Another data analyst has performed DGE on our data using EdgeR and managed to pull > 1000 genes per day. 500 of ours from day 3 overlap with theirs, which leads us to believe that our data is actually statistically significant; our DESeq2 analysis just seems to be missing something. Does anyone know what we could be overlooking?

Thank you,

Alex

modified 21 months ago by Michael Love25k • written 21 months ago by le.alex.chang0
0
21 months ago by
Michael Love25k
United States
Michael Love25k wrote:

Let's jump back to the biological question and appropriate design:

"Our question of interest is whether a treatment effect differs for two conditions "

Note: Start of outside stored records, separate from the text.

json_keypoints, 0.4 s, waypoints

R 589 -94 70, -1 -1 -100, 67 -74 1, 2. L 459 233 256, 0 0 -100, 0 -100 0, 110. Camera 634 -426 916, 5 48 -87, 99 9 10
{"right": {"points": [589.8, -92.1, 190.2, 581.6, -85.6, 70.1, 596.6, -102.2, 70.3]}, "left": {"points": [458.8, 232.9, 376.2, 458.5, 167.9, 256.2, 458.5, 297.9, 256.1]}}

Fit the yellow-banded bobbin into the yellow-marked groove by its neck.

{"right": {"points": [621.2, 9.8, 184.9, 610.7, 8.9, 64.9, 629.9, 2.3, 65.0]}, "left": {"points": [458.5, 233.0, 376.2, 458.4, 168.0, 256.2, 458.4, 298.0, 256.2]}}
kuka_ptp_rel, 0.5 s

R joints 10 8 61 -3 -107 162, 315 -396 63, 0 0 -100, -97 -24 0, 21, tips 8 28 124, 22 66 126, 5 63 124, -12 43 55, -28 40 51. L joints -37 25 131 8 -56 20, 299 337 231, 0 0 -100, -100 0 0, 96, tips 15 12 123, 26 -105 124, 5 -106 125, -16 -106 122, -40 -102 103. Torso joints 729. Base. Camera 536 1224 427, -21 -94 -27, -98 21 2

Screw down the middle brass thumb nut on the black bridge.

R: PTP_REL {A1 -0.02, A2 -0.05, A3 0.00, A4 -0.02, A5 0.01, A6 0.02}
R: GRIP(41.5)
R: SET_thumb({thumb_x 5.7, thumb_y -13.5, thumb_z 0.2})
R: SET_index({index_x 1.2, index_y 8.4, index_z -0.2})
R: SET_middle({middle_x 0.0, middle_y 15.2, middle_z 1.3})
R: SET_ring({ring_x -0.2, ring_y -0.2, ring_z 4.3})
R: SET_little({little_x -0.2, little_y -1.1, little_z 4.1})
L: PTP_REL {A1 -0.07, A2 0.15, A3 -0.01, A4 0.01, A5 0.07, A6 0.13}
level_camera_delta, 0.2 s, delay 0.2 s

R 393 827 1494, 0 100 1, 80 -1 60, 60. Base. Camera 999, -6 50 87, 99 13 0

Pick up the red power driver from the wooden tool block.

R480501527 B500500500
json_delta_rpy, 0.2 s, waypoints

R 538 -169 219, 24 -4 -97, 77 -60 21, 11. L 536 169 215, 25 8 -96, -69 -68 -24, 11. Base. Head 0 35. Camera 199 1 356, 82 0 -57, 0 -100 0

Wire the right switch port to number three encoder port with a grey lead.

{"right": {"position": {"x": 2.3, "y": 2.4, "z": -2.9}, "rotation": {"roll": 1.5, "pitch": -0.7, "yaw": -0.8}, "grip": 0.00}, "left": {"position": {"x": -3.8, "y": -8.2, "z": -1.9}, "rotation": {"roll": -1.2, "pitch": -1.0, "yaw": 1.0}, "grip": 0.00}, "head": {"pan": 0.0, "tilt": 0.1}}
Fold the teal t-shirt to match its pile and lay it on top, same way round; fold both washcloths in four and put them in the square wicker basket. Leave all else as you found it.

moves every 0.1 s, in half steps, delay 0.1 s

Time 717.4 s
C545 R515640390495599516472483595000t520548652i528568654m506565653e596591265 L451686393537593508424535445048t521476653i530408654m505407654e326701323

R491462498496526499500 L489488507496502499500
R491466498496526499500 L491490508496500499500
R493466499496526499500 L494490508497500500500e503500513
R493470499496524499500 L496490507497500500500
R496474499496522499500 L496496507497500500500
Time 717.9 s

You can use an interaction term between condition and treatment, and test on this term. This would look like a design:

~condition + treatment + condition:treatment

Then you can easily perform a likelihood ratio test:

dds <- DESeq(dds, test="LRT", reduced=~condition + treatment)
res <- results(dds)

Hi Michael,

Thanks for this response, I'm working with Alex up there on this. We've done the LRT and had no issues with our dataset in that regard. In addition to the time-series question (which is answered with the LRT analyses), we wanted to know the DEGs at each individual time point taking into account each condition's respective control.

e.g. C(treated/control) vs. T(treated/control) at 3 days

We've gotten over 1200 genes for day 3, but 7, 14, 56 we've had lots of issues with the p-adjusted value being very close to 1. We aren't sure why this is happening, because we have biological replicates (others have reported this when there are no biological replicates).

Thanks for all your help,
James

You can look at examples by eye to get a better sense (see plotCounts), but from what you've told me, I would infer that the changes are more pronounced at day 3 and less so at the other days, such that testing on the individual interaction terms for those other days doesn't give you small enough p-values to survive multiple test correction.

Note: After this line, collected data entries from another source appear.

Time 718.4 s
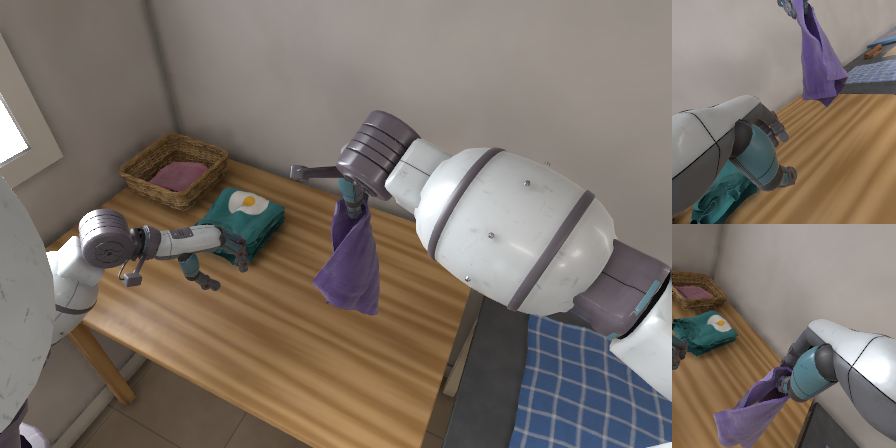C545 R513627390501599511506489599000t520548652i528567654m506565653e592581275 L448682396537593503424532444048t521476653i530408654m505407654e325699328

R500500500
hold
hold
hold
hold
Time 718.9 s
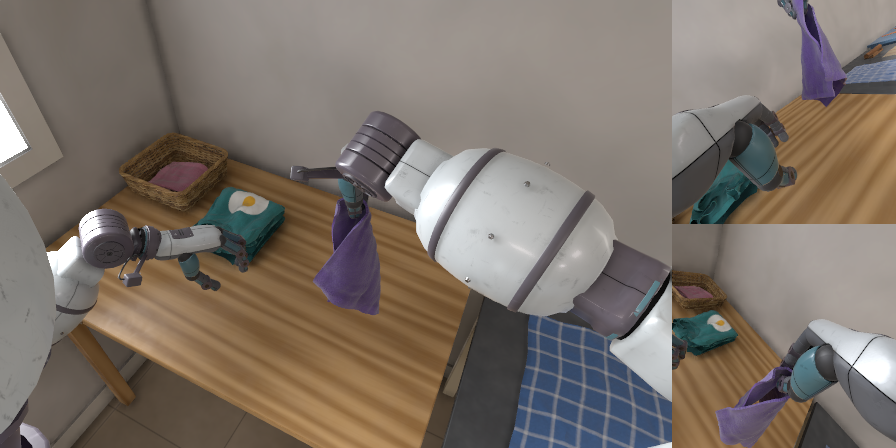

Thanks Michael, it's strange as I've done the analysis on EdgeR and cuffdiff and have gotten hundreds of DEGs for day 7, 14, 56. I also visually inspected some of the genes that were found to be significant in one pipeline vs. deseq2, and the counts cluster far apart between the treated of the two conditions, but not for the control of the two conditions--is the interaction term going to tax us for that? I'm thinking something is wrong with the way we are writing the script. Did you see anything wrong with the scripts we wrote above for a single time-point comparison?

Thanks again, James

"Did you see anything wrong with the scripts we wrote above"

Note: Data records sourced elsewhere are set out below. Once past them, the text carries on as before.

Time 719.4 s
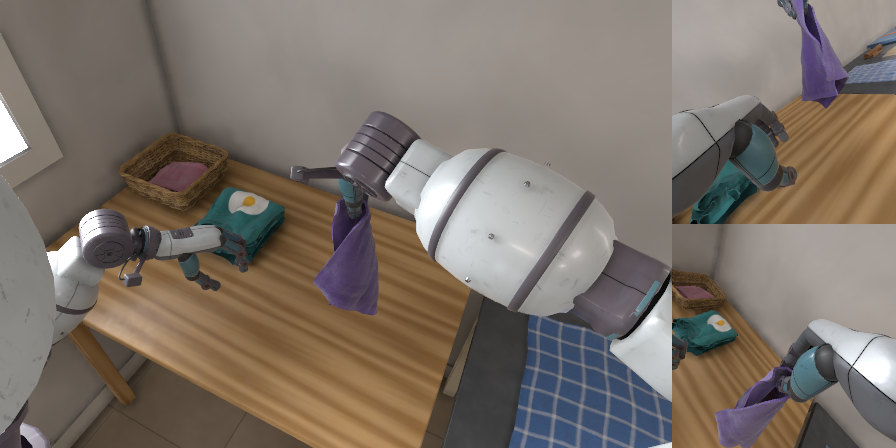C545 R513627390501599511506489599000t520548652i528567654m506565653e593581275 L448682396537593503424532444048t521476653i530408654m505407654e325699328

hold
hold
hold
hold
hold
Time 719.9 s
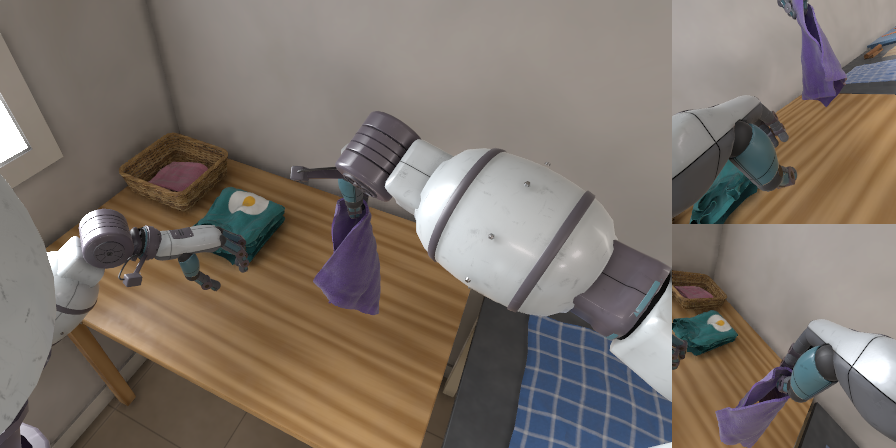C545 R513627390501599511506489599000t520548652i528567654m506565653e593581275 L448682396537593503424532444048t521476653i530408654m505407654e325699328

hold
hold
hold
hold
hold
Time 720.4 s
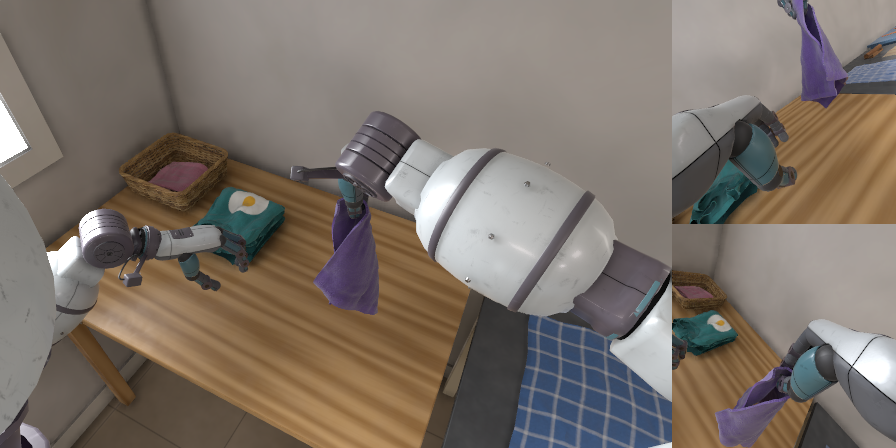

It seems correct, but try using the LRT code I recommended above for each day, testing on the interaction term by removing it from the design. (I assume you are still using the contrast code above when you say that you didn't find significant genes with DESeq2.)

No, the interaction won't tax you for that pattern, that is exactly what the interaction model is designed to pick up on.